The penultimate step is to reconfigure the decoder to write protect the portion of RAM where the OS copy is now situated. In reality this is usually the first 48 or 64k. This seems to be mandatory, apparently some software is known to attempt writes to low addresses.

The final step is, either a soft reset (no external hardware is reset, otherwise the whole procedure would be triggered from the start), which resets the CPU, which then starts executing from the RAM copy of ROM as usual, OR, the boot code simulates a reset by loading the initial SSP and jumping to the initial PC.

THe careful observer would notice that I have referred twice to a method of changing the behavior of the decoder. At the very least, to write protect the first 48k of RAM. It is possible to implement this in a 'one-time-only' manner, which returns the initial state only on power-on reset, but is it more flexible to implement this using some sort of simple 'write only' register(s) sitting at an address somewhere in the rest of the IO area ($18000..$1BFFF), there would be 3 basic states - power on reset (boot code at 0), RAM load (RAM at 0, read-write), and RAM protect (RAM at 0, read only).
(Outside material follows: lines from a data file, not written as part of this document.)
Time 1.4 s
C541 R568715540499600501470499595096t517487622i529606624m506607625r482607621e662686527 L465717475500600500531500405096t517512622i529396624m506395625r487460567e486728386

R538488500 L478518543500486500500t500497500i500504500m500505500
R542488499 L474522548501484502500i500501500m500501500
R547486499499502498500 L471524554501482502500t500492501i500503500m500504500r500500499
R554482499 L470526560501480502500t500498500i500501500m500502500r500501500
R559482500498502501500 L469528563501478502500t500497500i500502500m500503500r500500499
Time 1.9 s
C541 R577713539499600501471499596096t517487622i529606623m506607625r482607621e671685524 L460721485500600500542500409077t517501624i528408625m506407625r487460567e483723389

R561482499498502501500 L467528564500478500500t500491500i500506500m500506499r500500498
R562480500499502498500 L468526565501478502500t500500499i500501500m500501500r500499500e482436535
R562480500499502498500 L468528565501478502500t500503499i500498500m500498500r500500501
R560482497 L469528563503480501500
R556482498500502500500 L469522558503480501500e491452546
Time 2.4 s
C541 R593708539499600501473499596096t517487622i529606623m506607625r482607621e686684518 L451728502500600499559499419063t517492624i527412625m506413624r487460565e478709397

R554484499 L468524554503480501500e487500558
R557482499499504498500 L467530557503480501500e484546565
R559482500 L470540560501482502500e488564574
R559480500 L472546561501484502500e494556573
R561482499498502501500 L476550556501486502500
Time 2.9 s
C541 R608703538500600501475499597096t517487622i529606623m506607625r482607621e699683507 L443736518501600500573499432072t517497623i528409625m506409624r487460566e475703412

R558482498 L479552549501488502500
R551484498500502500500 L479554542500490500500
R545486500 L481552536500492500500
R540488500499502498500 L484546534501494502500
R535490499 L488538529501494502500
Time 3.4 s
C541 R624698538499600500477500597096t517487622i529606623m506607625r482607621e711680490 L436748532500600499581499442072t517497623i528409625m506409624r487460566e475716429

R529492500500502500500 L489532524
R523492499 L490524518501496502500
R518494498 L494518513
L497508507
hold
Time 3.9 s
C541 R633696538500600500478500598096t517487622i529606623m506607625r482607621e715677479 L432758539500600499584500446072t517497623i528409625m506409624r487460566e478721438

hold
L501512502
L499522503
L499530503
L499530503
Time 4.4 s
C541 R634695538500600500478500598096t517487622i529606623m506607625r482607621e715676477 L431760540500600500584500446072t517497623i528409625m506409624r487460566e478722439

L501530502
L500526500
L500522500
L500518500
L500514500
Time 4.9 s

Making it possible to change the state at any time enables loading a new OS from software. This is how SMSQ/e is loaded on the SGC.

In Peter's scenario, the OS store is a SD card (connected in SPI mode) which is a nice possibility because it enables management of OS images externally. However, boot code is not trivial. It may well be a version of the OS (eg. Minerva) with a boot program (in sbasic?) to find, chose and load OS images and extensions. The only slight disadvantage is that the storage is fairly slow as it is entirely software driven, but since booting is basically a 'one time' thing, this is not a big problem.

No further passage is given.